The Ethernet traffic is converted to ATM cells and transported across the OC-3 SONET access rings. At the central office, the traffic is terminated as DS3 drops on Fujitsu FLM 150 lightwave add/drop multiplexers (ADMs). The DS3 UNI (user network interface) signals are placed on an OC-12 backbone ring. The OC-12 ring connects to the BlazeNet ISP site, where an ATM switch and router converts the DS3 UNI ATM signals back to Ethernet frames and provides the Internet access connection.

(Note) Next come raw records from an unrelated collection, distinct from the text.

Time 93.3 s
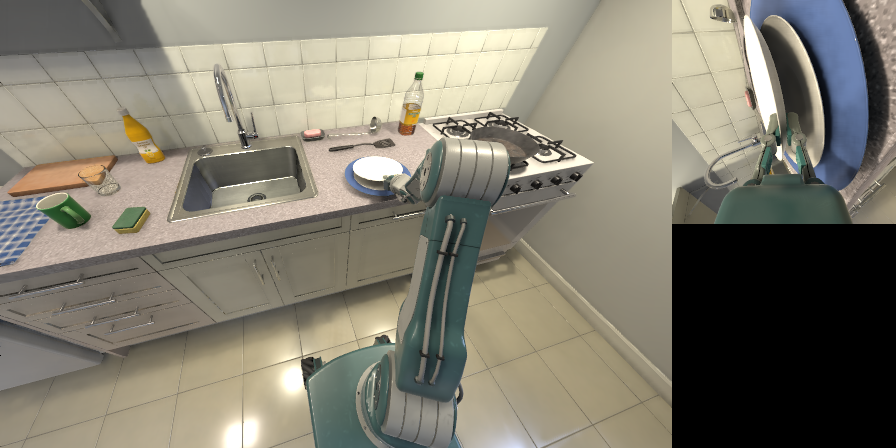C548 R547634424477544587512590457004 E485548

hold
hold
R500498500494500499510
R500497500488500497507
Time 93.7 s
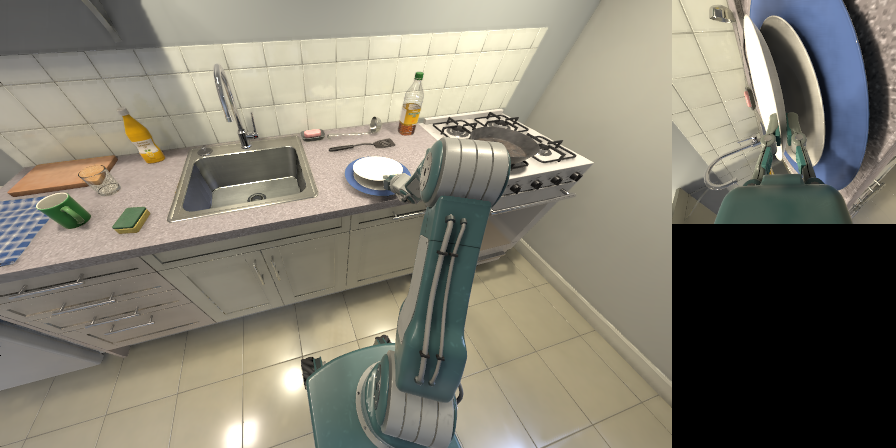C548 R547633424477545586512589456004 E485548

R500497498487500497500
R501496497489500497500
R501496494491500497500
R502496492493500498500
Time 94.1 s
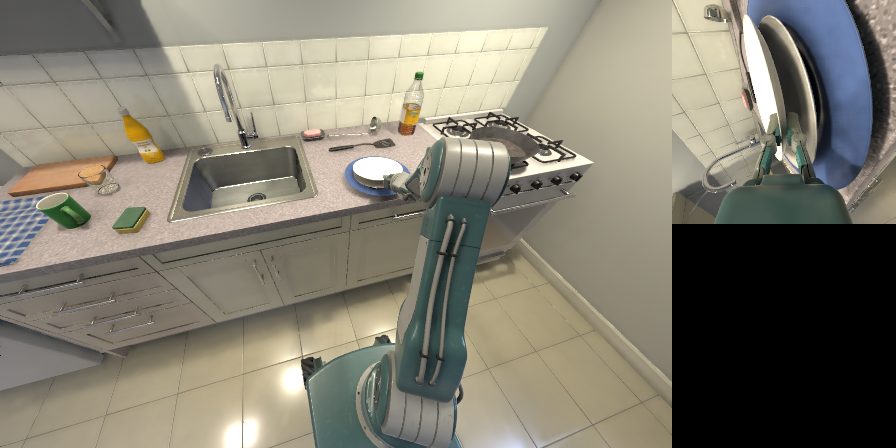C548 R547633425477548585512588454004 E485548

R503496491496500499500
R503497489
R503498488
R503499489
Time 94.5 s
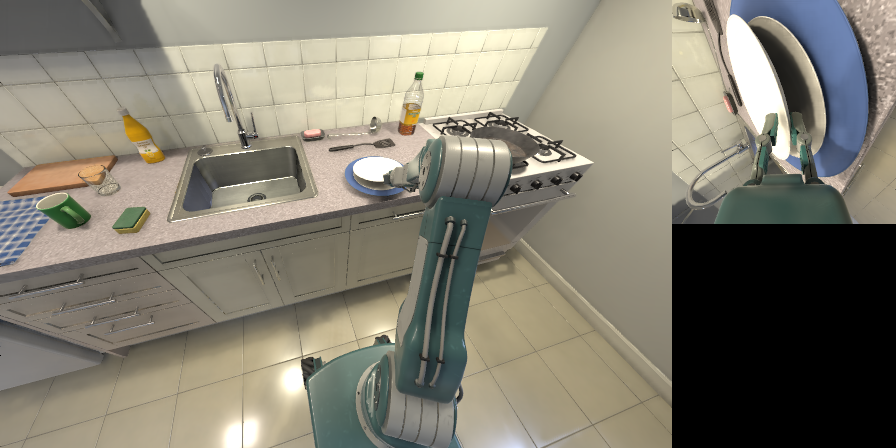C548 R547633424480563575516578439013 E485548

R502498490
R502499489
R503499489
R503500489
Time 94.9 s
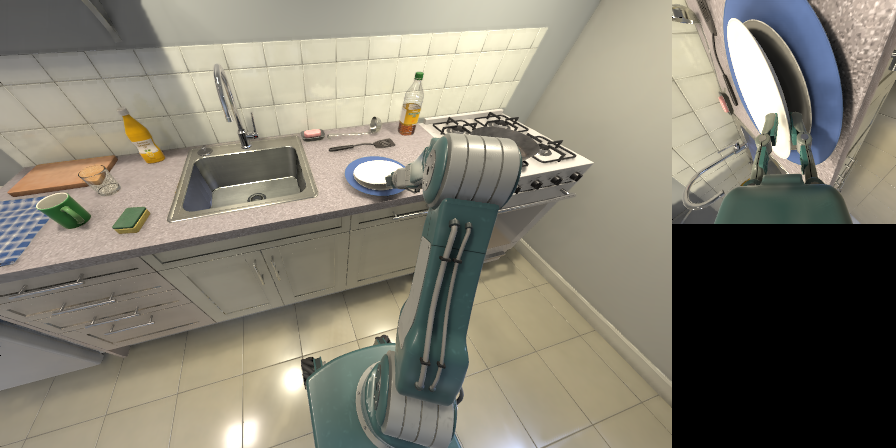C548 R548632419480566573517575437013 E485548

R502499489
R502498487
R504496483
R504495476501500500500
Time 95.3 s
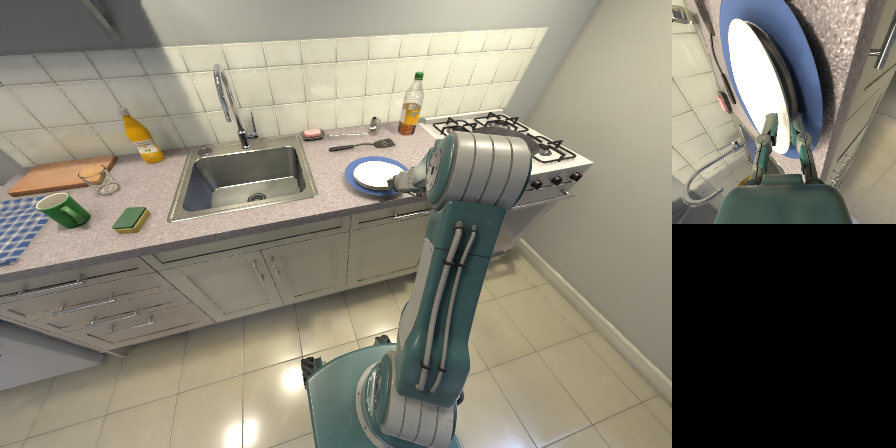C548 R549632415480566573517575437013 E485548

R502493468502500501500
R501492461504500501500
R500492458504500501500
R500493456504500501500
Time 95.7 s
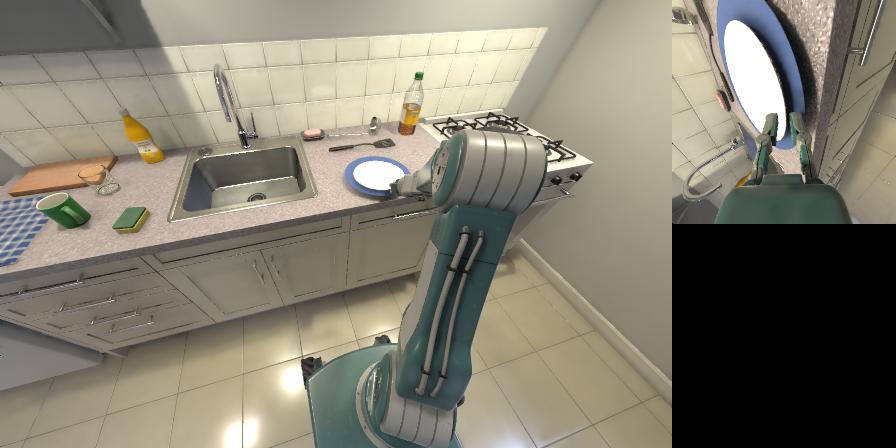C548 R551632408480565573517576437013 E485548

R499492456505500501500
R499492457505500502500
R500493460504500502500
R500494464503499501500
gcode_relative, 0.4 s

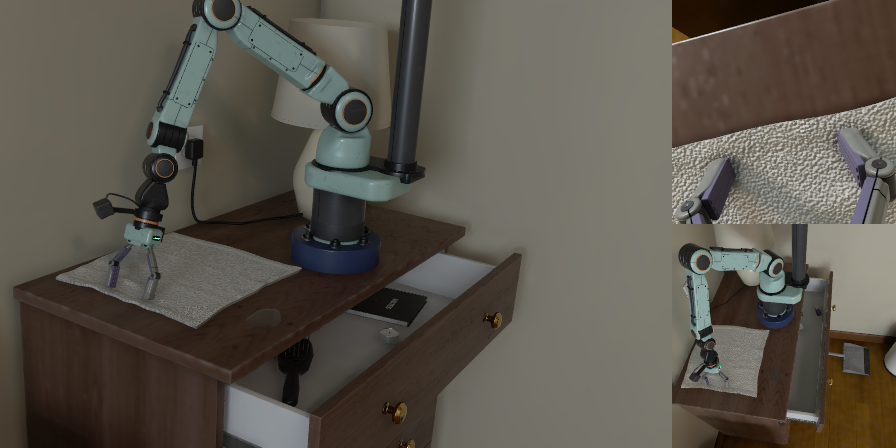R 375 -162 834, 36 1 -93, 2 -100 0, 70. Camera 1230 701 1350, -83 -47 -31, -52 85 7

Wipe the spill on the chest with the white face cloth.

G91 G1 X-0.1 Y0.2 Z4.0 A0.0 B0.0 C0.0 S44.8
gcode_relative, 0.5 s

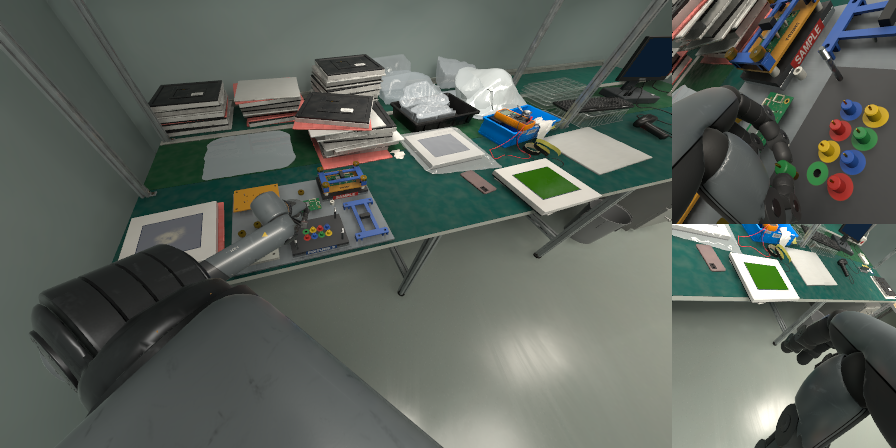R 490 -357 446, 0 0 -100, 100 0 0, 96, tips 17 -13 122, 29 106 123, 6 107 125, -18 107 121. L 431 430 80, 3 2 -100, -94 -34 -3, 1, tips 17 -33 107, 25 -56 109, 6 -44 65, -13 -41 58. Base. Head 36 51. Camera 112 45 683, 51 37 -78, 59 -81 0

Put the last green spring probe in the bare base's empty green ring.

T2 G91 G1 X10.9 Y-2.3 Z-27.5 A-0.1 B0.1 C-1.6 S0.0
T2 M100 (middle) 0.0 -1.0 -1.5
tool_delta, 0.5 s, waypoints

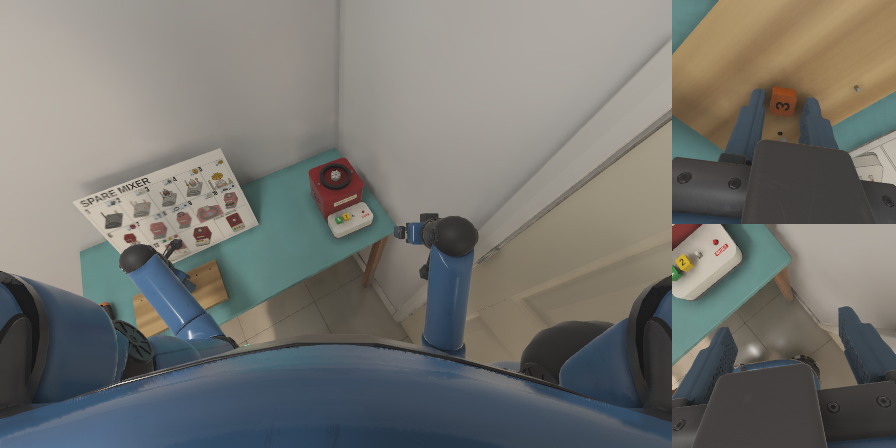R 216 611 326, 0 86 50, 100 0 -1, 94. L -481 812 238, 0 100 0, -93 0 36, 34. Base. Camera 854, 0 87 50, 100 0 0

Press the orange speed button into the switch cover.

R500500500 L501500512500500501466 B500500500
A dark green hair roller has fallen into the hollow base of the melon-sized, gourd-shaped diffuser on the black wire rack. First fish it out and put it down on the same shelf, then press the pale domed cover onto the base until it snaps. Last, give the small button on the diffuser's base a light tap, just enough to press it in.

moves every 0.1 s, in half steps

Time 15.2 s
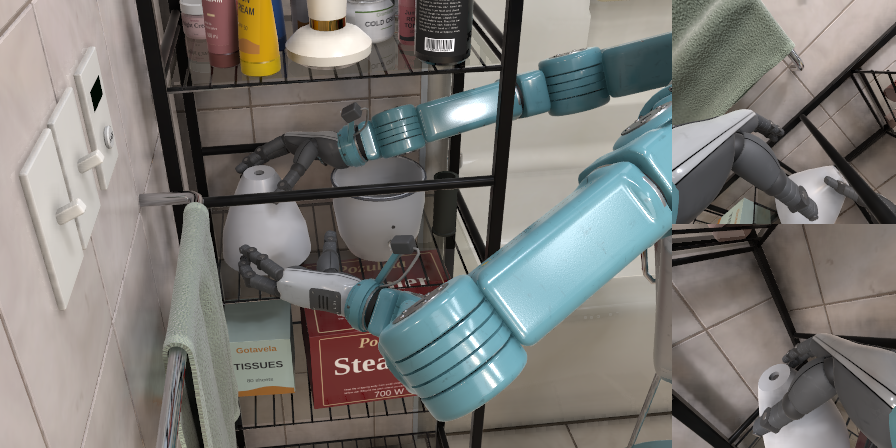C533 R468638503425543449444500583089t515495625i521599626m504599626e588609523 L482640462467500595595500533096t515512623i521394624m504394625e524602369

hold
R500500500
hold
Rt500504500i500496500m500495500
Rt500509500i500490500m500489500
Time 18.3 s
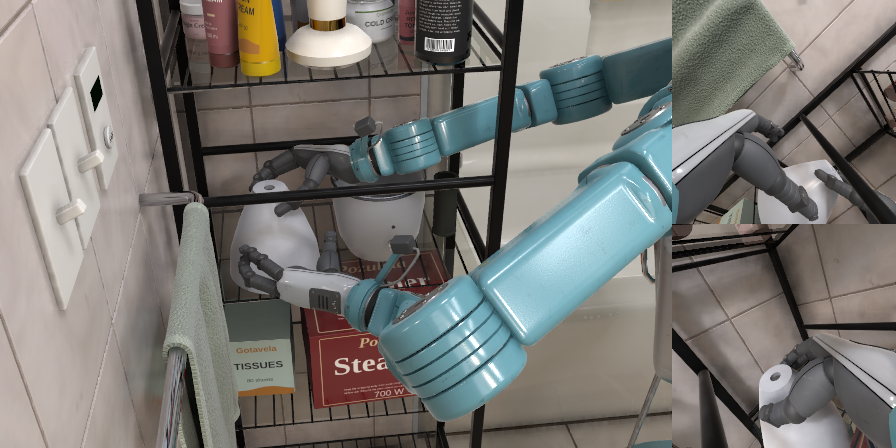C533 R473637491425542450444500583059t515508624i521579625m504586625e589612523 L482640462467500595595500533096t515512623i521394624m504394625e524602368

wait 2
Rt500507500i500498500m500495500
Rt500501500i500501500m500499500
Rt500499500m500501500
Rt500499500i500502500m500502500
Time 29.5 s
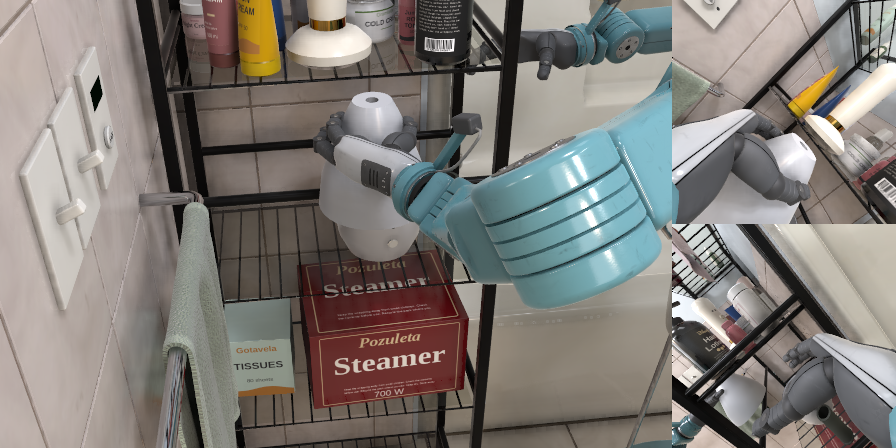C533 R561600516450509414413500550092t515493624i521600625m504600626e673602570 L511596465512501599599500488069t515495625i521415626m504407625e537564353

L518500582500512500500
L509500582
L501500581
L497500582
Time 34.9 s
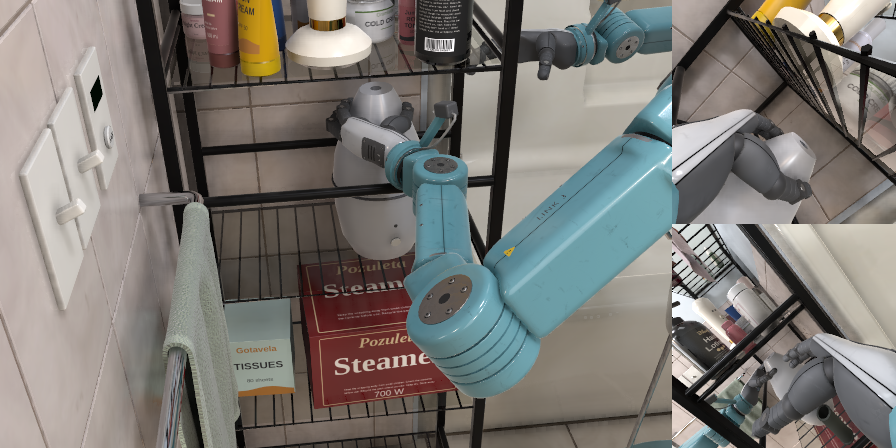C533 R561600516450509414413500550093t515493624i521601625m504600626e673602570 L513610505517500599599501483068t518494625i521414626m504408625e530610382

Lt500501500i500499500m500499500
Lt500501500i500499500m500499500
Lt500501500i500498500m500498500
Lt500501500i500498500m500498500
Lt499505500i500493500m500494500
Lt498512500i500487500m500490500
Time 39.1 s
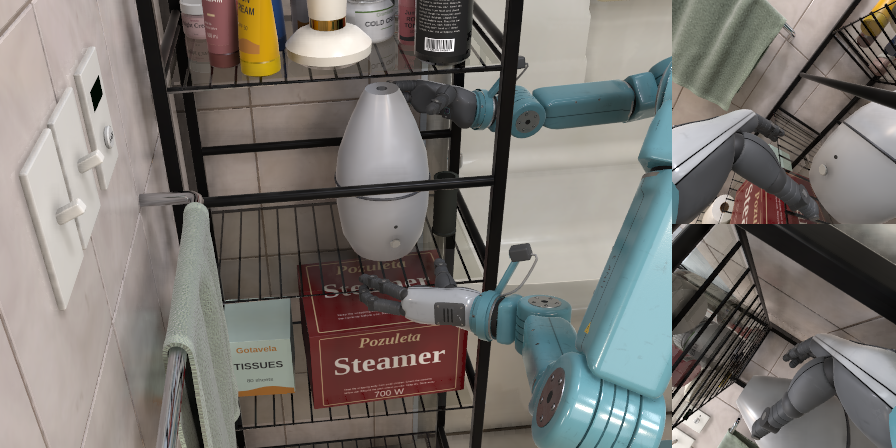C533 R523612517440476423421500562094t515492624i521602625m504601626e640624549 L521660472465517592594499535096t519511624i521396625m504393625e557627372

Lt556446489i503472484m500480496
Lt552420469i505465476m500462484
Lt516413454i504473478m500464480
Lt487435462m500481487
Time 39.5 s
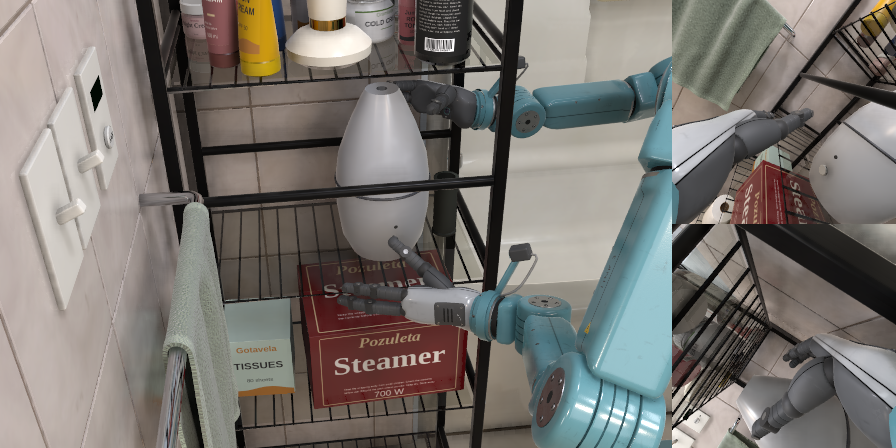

Originally, the network design called for the school districts to buy a large number of routers. In this scenario, Hyperion would have handed off T1s to be carried back to BlazeNet. As the project proceeded, the school districts sought ways to cut their capital expenses. They asked Hyperion to take on the routing functions so they could pay for the service -- not the equipment. Hyperion worked with Fujitsu to commercialize the FASTLANE product with the FACTR platform. Because Hyperion wanted to offer voice service as well as data, the company was set on using the FACTR access/transport system.

Hyperion's Bob Guth, the project manager, points to increased reliability and higher bandwidth as advantages of FASTLANE and SONET rings over frame relay and switched multimegabit data service (SMDS). Cost savings is another benefit, since less equipment is required to hand off an Ethernet connection than a frame relay or SMDS connection.